Oude Testament

Nieuwe Testament

Deuteronomium 4:22-32 NBG-vertaling 1951 (NBG51)

22. Want ik zal in dit land sterven, ik zal de Jordaan niet overtrekken; maar gij zult die overtrekken en dat goede land in bezit nemen.

23. Neemt u ervoor in acht, dat gij het verbond van de Here, uw God, dat Hij met u gesloten heeft, niet vergeet en u een beeld maakt in de gedaante van iets, dat de Here, uw God, u verboden heeft.

24. Want de Here, uw God, is een verterend vuur, een naijverig God.

25. Wanneer gij kinderen en kindskinderen verwekt hebt en in het land ingeburgerd zijt en gij dan verderfelijk handelt door een beeld te maken in welke gedaante ook, en doet wat kwaad is in de ogen van de Here, uw God, en Hem krenkt –

26. ik neem heden de hemel en de aarde tegen u tot getuigen, dat gij zeker spoedig zult omkomen in het land, dat gij na het overtrekken van de Jordaan in bezit zult nemen; gij zult daarin niet lang leven, maar zeker verdelgd worden;

27. de Here zal u onder de natiën verstrooien en gij zult met een klein getal overblijven onder de volken, bij wie de Here u brengen zal;

28. dan zult gij daar goden dienen: werk van mensenhanden, hout en steen, die niet zien, noch horen noch eten noch ruiken.

29. En dan zult gij daar de Here, uw God, zoeken en Hem vinden, wanneer gij naar Hem vraagt met uw ganse hart en met uw ganse ziel.
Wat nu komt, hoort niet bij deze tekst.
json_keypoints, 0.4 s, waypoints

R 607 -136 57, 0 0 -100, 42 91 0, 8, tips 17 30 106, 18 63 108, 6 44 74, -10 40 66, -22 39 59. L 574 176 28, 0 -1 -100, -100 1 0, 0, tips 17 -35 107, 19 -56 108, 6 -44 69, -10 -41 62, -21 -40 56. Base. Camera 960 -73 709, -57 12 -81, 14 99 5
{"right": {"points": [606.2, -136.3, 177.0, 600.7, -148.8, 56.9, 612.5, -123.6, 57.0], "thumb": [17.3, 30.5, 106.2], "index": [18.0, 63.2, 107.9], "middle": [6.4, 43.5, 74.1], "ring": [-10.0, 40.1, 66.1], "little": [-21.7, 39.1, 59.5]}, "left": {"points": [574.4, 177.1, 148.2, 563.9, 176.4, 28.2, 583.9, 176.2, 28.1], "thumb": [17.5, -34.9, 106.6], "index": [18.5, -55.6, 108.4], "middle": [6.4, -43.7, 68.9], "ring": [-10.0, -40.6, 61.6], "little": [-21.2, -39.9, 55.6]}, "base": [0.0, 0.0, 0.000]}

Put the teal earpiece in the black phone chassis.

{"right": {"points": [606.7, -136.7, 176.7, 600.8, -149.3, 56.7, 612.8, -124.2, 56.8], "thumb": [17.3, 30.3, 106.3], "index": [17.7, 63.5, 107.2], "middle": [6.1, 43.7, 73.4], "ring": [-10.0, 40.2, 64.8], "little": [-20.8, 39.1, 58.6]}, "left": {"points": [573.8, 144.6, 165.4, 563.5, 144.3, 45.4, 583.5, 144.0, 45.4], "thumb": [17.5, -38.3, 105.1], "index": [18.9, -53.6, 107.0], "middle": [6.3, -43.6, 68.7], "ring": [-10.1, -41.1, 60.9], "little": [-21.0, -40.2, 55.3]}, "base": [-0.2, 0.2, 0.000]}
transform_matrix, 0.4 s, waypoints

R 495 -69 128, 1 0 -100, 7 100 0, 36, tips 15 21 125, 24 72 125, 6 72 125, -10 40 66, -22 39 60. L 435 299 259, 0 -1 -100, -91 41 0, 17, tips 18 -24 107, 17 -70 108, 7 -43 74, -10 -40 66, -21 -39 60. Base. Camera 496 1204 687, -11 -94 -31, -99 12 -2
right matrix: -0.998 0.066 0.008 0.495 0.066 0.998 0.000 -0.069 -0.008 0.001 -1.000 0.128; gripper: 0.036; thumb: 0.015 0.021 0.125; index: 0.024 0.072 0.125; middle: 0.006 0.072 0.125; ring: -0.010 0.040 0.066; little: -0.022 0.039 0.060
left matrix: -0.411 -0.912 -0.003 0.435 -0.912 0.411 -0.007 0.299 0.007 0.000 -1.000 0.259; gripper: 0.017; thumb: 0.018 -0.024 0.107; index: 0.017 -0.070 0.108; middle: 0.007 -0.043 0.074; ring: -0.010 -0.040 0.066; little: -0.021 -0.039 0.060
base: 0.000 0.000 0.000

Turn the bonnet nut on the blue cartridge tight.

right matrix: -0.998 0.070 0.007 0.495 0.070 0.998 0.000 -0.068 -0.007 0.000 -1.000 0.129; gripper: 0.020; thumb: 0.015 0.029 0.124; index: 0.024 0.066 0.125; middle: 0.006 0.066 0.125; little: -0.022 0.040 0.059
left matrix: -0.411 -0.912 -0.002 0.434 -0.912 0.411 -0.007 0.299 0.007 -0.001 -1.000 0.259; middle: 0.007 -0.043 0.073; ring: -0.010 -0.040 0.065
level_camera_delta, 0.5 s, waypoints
30. Wanneer het u bang zal zijn en in de toekomst al deze dingen u zullen overkomen, dan zult gij u bekeren tot de Here, uw God, en naar Hem luisteren.

31. Want de Here, uw God, is een barmhartig God, Hij zal u niet verlaten noch u verderven en Hij zal niet vergeten het verbond met uw vaderen, dat Hij hun onder ede bevestigd heeft.

32. Want vraag toch naar de dagen van het verleden, van vóór uw tijd, sinds de dag dat God de mens op de aarde schiep; en vraag van het ene einde des hemels tot het andere, of er zo iets groots is gebeurd of iets dergelijks is gehoord.